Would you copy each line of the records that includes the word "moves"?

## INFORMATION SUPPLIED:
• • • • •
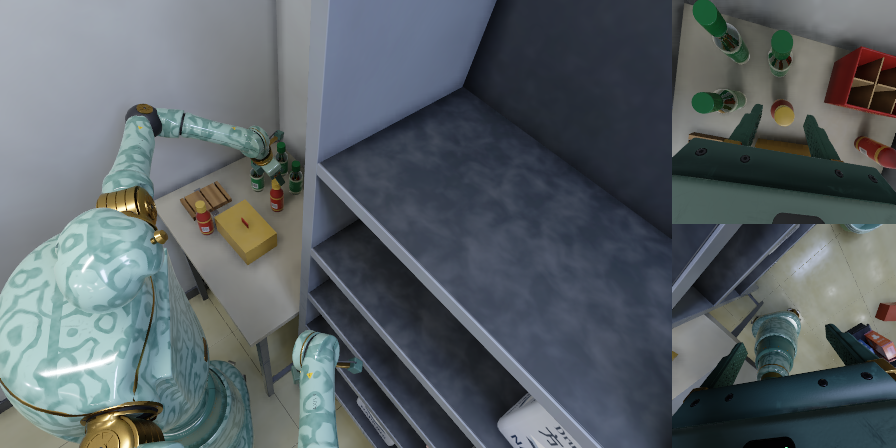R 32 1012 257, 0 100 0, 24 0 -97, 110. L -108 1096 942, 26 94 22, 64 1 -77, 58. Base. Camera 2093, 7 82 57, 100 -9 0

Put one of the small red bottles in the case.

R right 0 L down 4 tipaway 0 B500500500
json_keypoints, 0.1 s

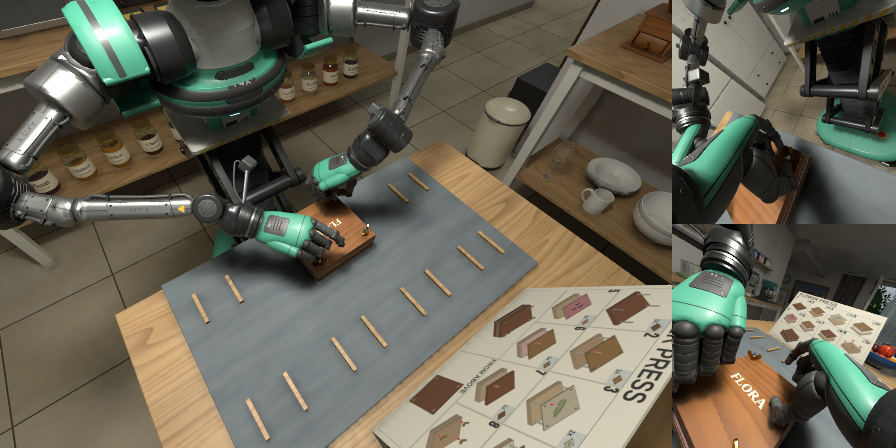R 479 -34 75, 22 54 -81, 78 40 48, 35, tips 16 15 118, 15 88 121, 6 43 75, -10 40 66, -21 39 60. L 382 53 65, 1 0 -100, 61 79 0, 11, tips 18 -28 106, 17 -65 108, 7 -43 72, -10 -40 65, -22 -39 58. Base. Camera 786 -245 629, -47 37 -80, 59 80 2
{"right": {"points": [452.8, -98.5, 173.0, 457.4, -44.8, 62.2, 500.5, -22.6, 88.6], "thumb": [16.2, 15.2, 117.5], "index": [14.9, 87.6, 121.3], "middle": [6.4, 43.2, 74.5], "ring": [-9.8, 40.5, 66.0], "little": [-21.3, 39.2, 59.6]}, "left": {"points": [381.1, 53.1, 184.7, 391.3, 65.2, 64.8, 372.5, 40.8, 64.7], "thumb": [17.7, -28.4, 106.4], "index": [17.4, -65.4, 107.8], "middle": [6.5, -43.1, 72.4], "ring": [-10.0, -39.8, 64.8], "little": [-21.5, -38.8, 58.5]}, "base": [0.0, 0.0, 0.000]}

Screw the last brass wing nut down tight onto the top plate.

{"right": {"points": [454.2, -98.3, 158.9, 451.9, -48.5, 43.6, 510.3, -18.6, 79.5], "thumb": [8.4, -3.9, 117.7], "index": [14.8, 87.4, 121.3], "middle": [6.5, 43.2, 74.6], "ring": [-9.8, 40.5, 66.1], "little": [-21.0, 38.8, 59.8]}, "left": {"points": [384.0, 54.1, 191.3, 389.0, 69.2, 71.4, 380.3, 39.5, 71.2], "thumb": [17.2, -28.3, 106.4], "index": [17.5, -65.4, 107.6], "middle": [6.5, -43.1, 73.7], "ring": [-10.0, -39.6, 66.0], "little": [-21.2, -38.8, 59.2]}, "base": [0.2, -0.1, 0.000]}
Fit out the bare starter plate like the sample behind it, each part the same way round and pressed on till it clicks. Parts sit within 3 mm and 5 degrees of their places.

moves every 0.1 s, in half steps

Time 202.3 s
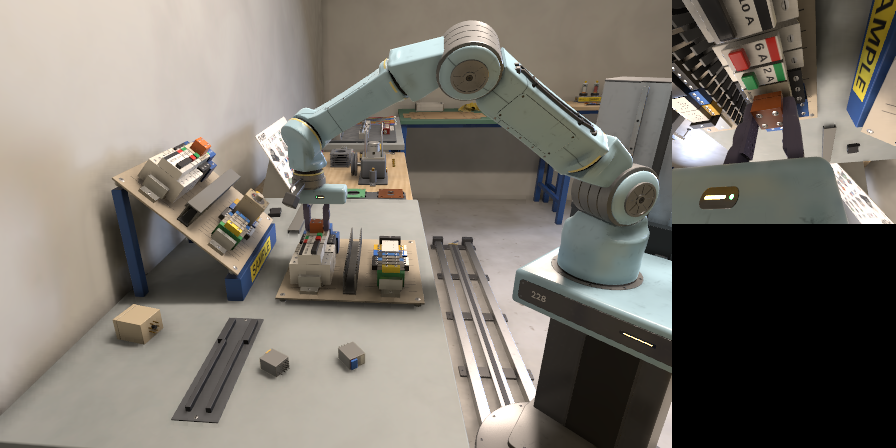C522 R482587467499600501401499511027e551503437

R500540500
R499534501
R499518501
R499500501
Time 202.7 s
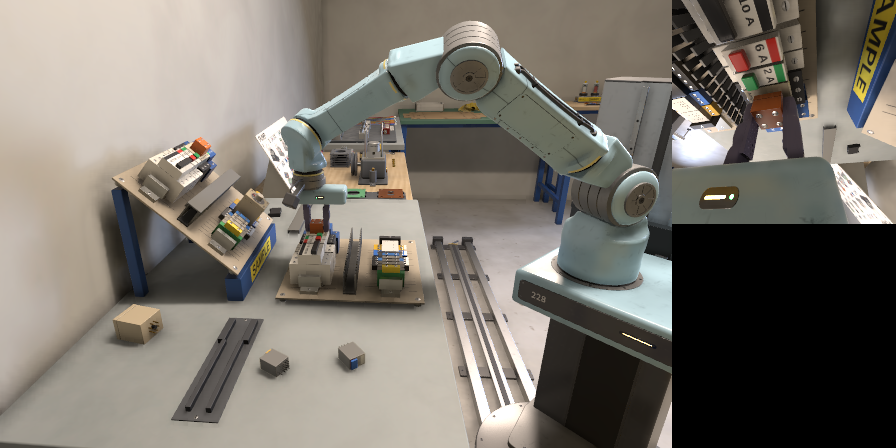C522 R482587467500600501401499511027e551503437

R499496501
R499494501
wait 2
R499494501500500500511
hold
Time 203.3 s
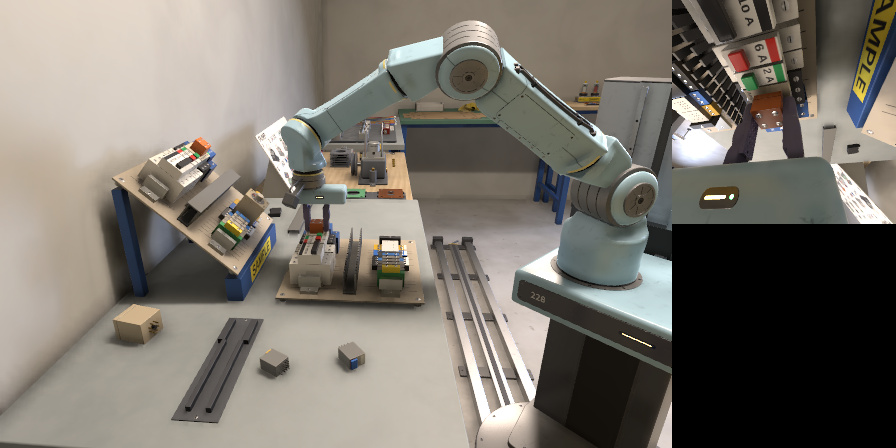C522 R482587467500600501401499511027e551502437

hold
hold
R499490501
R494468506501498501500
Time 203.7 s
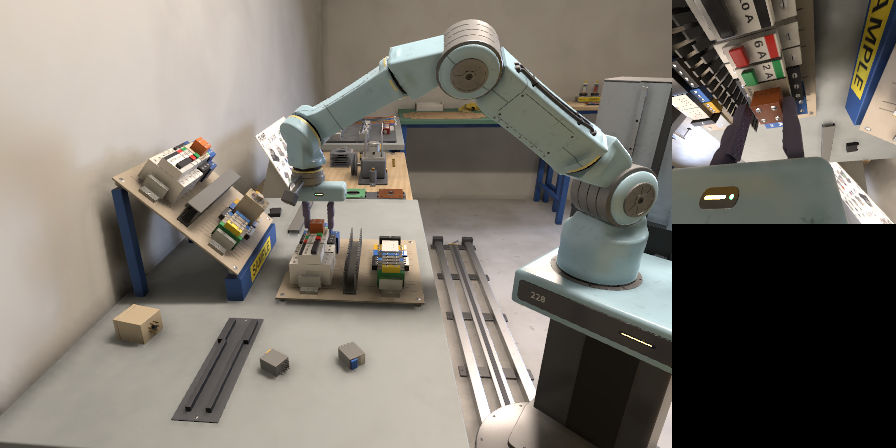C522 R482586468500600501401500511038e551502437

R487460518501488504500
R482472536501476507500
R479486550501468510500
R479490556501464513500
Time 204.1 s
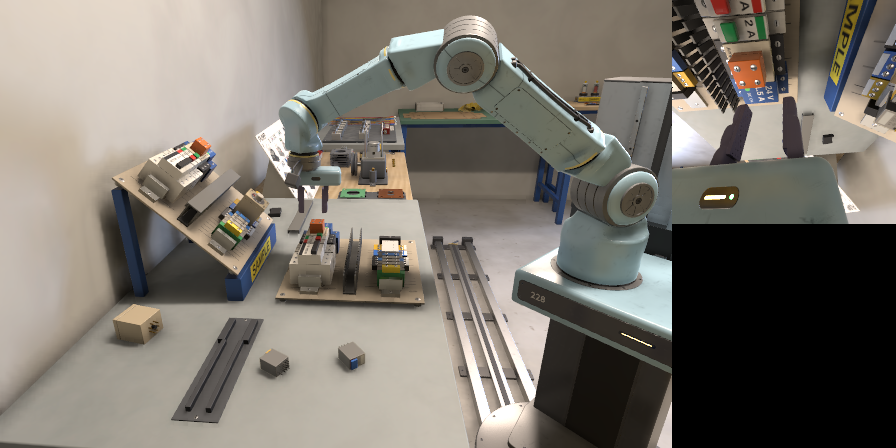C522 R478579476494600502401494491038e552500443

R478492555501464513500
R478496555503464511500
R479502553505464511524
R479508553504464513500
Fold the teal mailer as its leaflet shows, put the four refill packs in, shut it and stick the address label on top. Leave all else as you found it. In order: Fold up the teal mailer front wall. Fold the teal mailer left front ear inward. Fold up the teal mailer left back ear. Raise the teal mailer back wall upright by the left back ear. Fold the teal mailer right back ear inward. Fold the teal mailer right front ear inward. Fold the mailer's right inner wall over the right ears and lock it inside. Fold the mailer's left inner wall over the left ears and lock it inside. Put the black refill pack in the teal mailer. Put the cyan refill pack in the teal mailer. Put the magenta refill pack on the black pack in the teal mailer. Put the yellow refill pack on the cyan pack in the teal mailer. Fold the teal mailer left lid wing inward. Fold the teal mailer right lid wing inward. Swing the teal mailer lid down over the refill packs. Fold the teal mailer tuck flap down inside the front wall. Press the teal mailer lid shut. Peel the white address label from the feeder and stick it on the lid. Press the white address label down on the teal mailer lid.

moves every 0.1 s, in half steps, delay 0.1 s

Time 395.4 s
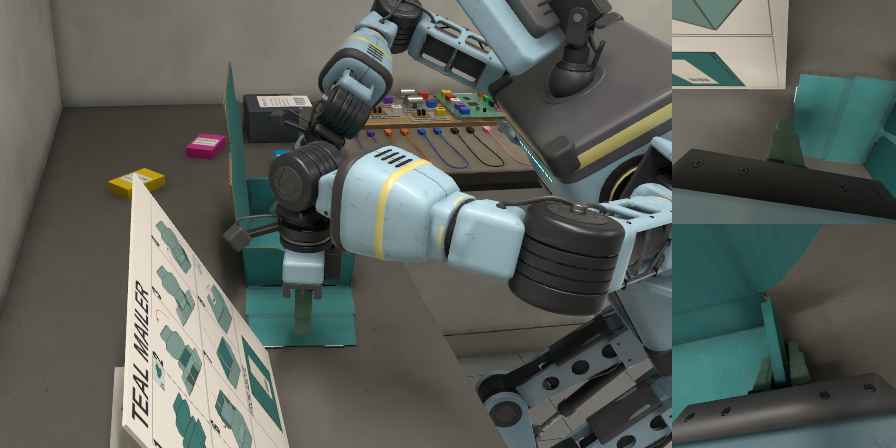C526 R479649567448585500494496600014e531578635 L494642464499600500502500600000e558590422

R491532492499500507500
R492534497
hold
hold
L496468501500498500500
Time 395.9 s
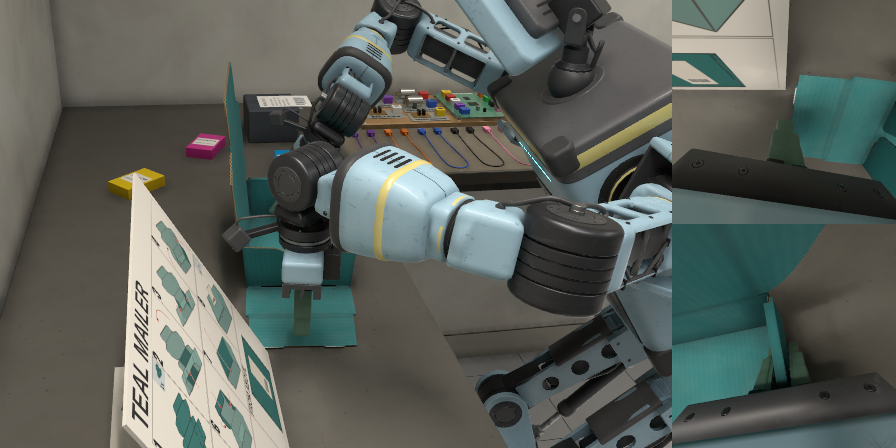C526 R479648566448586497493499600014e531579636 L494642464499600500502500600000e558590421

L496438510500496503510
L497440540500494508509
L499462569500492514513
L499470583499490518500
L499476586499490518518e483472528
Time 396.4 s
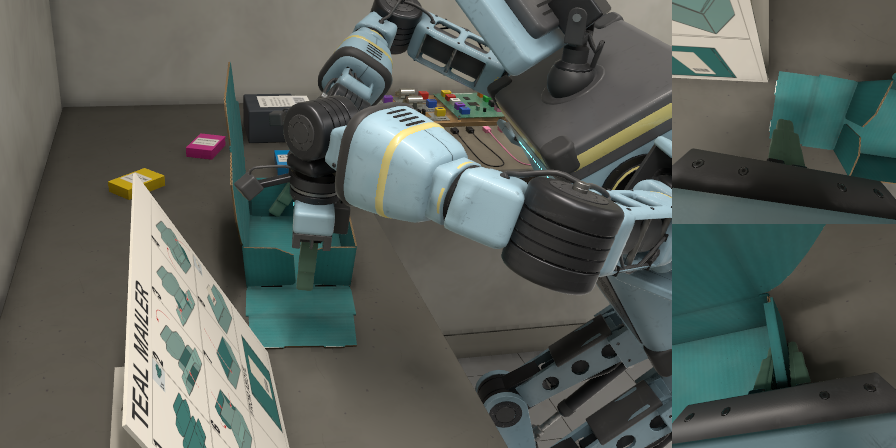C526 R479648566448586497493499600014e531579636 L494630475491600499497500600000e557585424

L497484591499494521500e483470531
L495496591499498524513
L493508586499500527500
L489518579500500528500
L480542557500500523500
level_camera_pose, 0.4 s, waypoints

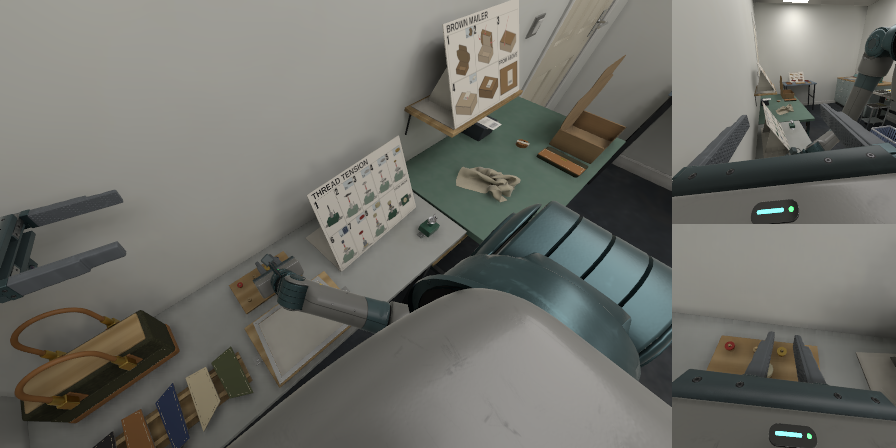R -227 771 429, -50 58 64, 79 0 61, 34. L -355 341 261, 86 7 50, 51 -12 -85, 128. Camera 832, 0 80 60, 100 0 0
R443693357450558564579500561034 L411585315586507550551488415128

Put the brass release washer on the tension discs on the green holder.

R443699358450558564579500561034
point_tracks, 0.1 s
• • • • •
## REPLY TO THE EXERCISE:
moves every 0.1 s, in half steps
moves every 0.1 s, in half steps, delay 0.1 s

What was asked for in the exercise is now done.